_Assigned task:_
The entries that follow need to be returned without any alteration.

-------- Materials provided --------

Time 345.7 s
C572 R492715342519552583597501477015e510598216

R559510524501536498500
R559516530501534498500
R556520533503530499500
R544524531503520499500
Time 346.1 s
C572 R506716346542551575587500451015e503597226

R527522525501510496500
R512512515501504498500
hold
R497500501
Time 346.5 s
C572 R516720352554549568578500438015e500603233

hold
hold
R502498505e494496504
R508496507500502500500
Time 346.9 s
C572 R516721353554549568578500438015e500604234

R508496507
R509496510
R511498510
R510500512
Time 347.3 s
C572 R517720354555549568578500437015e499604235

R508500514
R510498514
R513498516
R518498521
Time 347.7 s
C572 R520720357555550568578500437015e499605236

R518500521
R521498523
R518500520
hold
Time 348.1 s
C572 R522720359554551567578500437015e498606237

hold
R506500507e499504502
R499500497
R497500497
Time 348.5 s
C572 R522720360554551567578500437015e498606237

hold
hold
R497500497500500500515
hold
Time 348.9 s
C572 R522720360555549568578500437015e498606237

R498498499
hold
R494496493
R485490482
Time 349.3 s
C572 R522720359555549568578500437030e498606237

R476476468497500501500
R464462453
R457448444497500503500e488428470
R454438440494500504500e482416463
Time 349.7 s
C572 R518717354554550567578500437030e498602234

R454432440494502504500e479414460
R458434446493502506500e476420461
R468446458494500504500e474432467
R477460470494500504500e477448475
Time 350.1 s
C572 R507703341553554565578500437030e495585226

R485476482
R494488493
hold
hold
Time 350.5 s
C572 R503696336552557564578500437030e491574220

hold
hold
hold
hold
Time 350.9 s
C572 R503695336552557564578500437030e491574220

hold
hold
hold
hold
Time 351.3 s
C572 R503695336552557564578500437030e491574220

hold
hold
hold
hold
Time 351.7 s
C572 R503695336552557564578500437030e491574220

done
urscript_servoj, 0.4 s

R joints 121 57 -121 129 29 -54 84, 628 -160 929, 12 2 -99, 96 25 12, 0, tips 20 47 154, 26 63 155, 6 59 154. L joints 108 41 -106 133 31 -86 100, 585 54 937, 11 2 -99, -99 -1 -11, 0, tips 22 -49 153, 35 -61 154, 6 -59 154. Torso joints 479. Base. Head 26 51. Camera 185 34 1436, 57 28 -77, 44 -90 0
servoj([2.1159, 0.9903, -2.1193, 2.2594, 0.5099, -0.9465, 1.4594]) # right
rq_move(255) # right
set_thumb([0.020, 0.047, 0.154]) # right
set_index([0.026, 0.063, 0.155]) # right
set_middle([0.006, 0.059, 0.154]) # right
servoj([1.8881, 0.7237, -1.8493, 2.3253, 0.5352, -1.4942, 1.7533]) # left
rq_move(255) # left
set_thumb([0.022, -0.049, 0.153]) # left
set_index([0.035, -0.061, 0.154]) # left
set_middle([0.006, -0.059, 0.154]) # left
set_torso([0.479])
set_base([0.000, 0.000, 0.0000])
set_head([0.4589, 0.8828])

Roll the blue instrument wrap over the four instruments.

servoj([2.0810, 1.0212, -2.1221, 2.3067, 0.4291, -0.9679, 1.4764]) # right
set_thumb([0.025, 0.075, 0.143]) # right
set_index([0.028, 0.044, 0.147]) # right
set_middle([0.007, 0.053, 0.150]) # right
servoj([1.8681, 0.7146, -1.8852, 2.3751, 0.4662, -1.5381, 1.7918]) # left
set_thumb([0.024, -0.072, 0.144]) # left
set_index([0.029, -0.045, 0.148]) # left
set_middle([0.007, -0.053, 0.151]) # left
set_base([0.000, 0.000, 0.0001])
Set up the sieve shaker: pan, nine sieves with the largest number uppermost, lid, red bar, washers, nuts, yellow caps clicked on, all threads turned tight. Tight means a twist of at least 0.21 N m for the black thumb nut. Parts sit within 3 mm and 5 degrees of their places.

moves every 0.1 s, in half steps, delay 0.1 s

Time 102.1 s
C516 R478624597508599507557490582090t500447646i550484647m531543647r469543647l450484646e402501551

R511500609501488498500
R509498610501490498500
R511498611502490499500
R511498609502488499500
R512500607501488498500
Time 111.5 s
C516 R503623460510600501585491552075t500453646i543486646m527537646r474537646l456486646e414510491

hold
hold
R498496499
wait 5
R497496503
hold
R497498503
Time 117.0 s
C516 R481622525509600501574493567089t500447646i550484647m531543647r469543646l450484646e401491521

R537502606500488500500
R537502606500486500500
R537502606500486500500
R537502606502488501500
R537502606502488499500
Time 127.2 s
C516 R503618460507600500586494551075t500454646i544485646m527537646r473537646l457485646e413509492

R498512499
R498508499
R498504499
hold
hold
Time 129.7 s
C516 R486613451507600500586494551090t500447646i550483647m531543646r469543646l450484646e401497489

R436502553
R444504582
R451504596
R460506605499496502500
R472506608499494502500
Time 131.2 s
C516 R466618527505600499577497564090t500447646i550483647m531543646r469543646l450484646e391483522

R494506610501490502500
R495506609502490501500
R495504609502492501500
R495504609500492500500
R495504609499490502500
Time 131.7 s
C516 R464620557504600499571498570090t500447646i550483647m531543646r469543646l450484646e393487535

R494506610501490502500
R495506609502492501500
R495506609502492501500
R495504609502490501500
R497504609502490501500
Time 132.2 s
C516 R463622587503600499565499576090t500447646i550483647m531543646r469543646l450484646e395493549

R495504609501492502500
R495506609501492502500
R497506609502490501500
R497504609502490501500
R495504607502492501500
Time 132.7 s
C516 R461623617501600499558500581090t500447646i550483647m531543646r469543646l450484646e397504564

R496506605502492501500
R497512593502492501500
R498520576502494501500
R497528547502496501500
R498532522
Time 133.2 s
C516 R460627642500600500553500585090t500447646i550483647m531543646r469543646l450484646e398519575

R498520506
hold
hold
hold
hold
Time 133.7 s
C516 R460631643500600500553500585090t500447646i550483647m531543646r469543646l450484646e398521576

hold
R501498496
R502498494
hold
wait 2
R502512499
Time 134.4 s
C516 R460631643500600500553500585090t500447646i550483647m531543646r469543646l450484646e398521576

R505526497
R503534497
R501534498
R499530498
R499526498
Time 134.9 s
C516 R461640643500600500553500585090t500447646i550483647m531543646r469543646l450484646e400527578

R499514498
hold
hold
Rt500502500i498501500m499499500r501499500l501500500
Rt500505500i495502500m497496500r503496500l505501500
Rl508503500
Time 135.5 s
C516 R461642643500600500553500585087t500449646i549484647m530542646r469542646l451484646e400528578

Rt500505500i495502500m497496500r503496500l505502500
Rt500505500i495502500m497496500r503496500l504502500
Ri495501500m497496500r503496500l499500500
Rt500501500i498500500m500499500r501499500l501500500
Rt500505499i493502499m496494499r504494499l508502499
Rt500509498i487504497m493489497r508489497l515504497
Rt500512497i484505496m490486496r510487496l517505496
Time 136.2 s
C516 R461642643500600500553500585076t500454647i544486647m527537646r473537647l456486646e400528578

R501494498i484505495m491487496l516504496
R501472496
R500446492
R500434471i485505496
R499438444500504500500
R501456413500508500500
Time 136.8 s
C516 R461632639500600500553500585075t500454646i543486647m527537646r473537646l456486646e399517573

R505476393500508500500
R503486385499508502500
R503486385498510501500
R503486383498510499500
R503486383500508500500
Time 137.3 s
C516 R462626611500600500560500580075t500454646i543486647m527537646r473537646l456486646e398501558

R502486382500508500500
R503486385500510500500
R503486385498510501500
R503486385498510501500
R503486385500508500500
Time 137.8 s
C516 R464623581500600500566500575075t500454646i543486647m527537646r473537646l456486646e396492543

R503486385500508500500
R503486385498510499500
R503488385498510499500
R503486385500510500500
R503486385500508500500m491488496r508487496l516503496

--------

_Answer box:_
Time 345.7 s
C572 R492715342519552583597501477015e510598216

R559510524501536498500
R559516530501534498500
R556520533503530499500
R544524531503520499500
Time 346.1 s
C572 R506716346542551575587500451015e503597226

R527522525501510496500
R512512515501504498500
hold
R497500501
Time 346.5 s
C572 R516720352554549568578500438015e500603233

hold
hold
R502498505e494496504
R508496507500502500500
Time 346.9 s
C572 R516721353554549568578500438015e500604234

R508496507
R509496510
R511498510
R510500512
Time 347.3 s
C572 R517720354555549568578500437015e499604235

R508500514
R510498514
R513498516
R518498521
Time 347.7 s
C572 R520720357555550568578500437015e499605236

R518500521
R521498523
R518500520
hold
Time 348.1 s
C572 R522720359554551567578500437015e498606237

hold
R506500507e499504502
R499500497
R497500497
Time 348.5 s
C572 R522720360554551567578500437015e498606237

hold
hold
R497500497500500500515
hold
Time 348.9 s
C572 R522720360555549568578500437015e498606237

R498498499
hold
R494496493
R485490482
Time 349.3 s
C572 R522720359555549568578500437030e498606237

R476476468497500501500
R464462453
R457448444497500503500e488428470
R454438440494500504500e482416463
Time 349.7 s
C572 R518717354554550567578500437030e498602234

R454432440494502504500e479414460
R458434446493502506500e476420461
R468446458494500504500e474432467
R477460470494500504500e477448475
Time 350.1 s
C572 R507703341553554565578500437030e495585226

R485476482
R494488493
hold
hold
Time 350.5 s
C572 R503696336552557564578500437030e491574220

hold
hold
hold
hold
Time 350.9 s
C572 R503695336552557564578500437030e491574220

hold
hold
hold
hold
Time 351.3 s
C572 R503695336552557564578500437030e491574220

hold
hold
hold
hold
Time 351.7 s
C572 R503695336552557564578500437030e491574220

done
urscript_servoj, 0.4 s

R joints 121 57 -121 129 29 -54 84, 628 -160 929, 12 2 -99, 96 25 12, 0, tips 20 47 154, 26 63 155, 6 59 154. L joints 108 41 -106 133 31 -86 100, 585 54 937, 11 2 -99, -99 -1 -11, 0, tips 22 -49 153, 35 -61 154, 6 -59 154. Torso joints 479. Base. Head 26 51. Camera 185 34 1436, 57 28 -77, 44 -90 0
servoj([2.1159, 0.9903, -2.1193, 2.2594, 0.5099, -0.9465, 1.4594]) # right
rq_move(255) # right
set_thumb([0.020, 0.047, 0.154]) # right
set_index([0.026, 0.063, 0.155]) # right
set_middle([0.006, 0.059, 0.154]) # right
servoj([1.8881, 0.7237, -1.8493, 2.3253, 0.5352, -1.4942, 1.7533]) # left
rq_move(255) # left
set_thumb([0.022, -0.049, 0.153]) # left
set_index([0.035, -0.061, 0.154]) # left
set_middle([0.006, -0.059, 0.154]) # left
set_torso([0.479])
set_base([0.000, 0.000, 0.0000])
set_head([0.4589, 0.8828])

Roll the blue instrument wrap over the four instruments.

servoj([2.0810, 1.0212, -2.1221, 2.3067, 0.4291, -0.9679, 1.4764]) # right
set_thumb([0.025, 0.075, 0.143]) # right
set_index([0.028, 0.044, 0.147]) # right
set_middle([0.007, 0.053, 0.150]) # right
servoj([1.8681, 0.7146, -1.8852, 2.3751, 0.4662, -1.5381, 1.7918]) # left
set_thumb([0.024, -0.072, 0.144]) # left
set_index([0.029, -0.045, 0.148]) # left
set_middle([0.007, -0.053, 0.151]) # left
set_base([0.000, 0.000, 0.0001])
Set up the sieve shaker: pan, nine sieves with the largest number uppermost, lid, red bar, washers, nuts, yellow caps clicked on, all threads turned tight. Tight means a twist of at least 0.21 N m for the black thumb nut. Parts sit within 3 mm and 5 degrees of their places.

moves every 0.1 s, in half steps, delay 0.1 s

Time 102.1 s
C516 R478624597508599507557490582090t500447646i550484647m531543647r469543647l450484646e402501551

R511500609501488498500
R509498610501490498500
R511498611502490499500
R511498609502488499500
R512500607501488498500
Time 111.5 s
C516 R503623460510600501585491552075t500453646i543486646m527537646r474537646l456486646e414510491

hold
hold
R498496499
wait 5
R497496503
hold
R497498503
Time 117.0 s
C516 R481622525509600501574493567089t500447646i550484647m531543647r469543646l450484646e401491521

R537502606500488500500
R537502606500486500500
R537502606500486500500
R537502606502488501500
R537502606502488499500
Time 127.2 s
C516 R503618460507600500586494551075t500454646i544485646m527537646r473537646l457485646e413509492

R498512499
R498508499
R498504499
hold
hold
Time 129.7 s
C516 R486613451507600500586494551090t500447646i550483647m531543646r469543646l450484646e401497489

R436502553
R444504582
R451504596
R460506605499496502500
R472506608499494502500
Time 131.2 s
C516 R466618527505600499577497564090t500447646i550483647m531543646r469543646l450484646e391483522

R494506610501490502500
R495506609502490501500
R495504609502492501500
R495504609500492500500
R495504609499490502500
Time 131.7 s
C516 R464620557504600499571498570090t500447646i550483647m531543646r469543646l450484646e393487535

R494506610501490502500
R495506609502492501500
R495506609502492501500
R495504609502490501500
R497504609502490501500
Time 132.2 s
C516 R463622587503600499565499576090t500447646i550483647m531543646r469543646l450484646e395493549

R495504609501492502500
R495506609501492502500
R497506609502490501500
R497504609502490501500
R495504607502492501500
Time 132.7 s
C516 R461623617501600499558500581090t500447646i550483647m531543646r469543646l450484646e397504564

R496506605502492501500
R497512593502492501500
R498520576502494501500
R497528547502496501500
R498532522
Time 133.2 s
C516 R460627642500600500553500585090t500447646i550483647m531543646r469543646l450484646e398519575

R498520506
hold
hold
hold
hold
Time 133.7 s
C516 R460631643500600500553500585090t500447646i550483647m531543646r469543646l450484646e398521576

hold
R501498496
R502498494
hold
wait 2
R502512499
Time 134.4 s
C516 R460631643500600500553500585090t500447646i550483647m531543646r469543646l450484646e398521576

R505526497
R503534497
R501534498
R499530498
R499526498
Time 134.9 s
C516 R461640643500600500553500585090t500447646i550483647m531543646r469543646l450484646e400527578

R499514498
hold
hold
Rt500502500i498501500m499499500r501499500l501500500
Rt500505500i495502500m497496500r503496500l505501500
Rl508503500
Time 135.5 s
C516 R461642643500600500553500585087t500449646i549484647m530542646r469542646l451484646e400528578

Rt500505500i495502500m497496500r503496500l505502500
Rt500505500i495502500m497496500r503496500l504502500
Ri495501500m497496500r503496500l499500500
Rt500501500i498500500m500499500r501499500l501500500
Rt500505499i493502499m496494499r504494499l508502499
Rt500509498i487504497m493489497r508489497l515504497
Rt500512497i484505496m490486496r510487496l517505496
Time 136.2 s
C516 R461642643500600500553500585076t500454647i544486647m527537646r473537647l456486646e400528578

R501494498i484505495m491487496l516504496
R501472496
R500446492
R500434471i485505496
R499438444500504500500
R501456413500508500500
Time 136.8 s
C516 R461632639500600500553500585075t500454646i543486647m527537646r473537646l456486646e399517573

R505476393500508500500
R503486385499508502500
R503486385498510501500
R503486383498510499500
R503486383500508500500
Time 137.3 s
C516 R462626611500600500560500580075t500454646i543486647m527537646r473537646l456486646e398501558

R502486382500508500500
R503486385500510500500
R503486385498510501500
R503486385498510501500
R503486385500508500500
Time 137.8 s
C516 R464623581500600500566500575075t500454646i543486647m527537646r473537646l456486646e396492543

R503486385500508500500
R503486385498510499500
R503488385498510499500
R503486385500510500500
R503486385500508500500m491488496r508487496l516503496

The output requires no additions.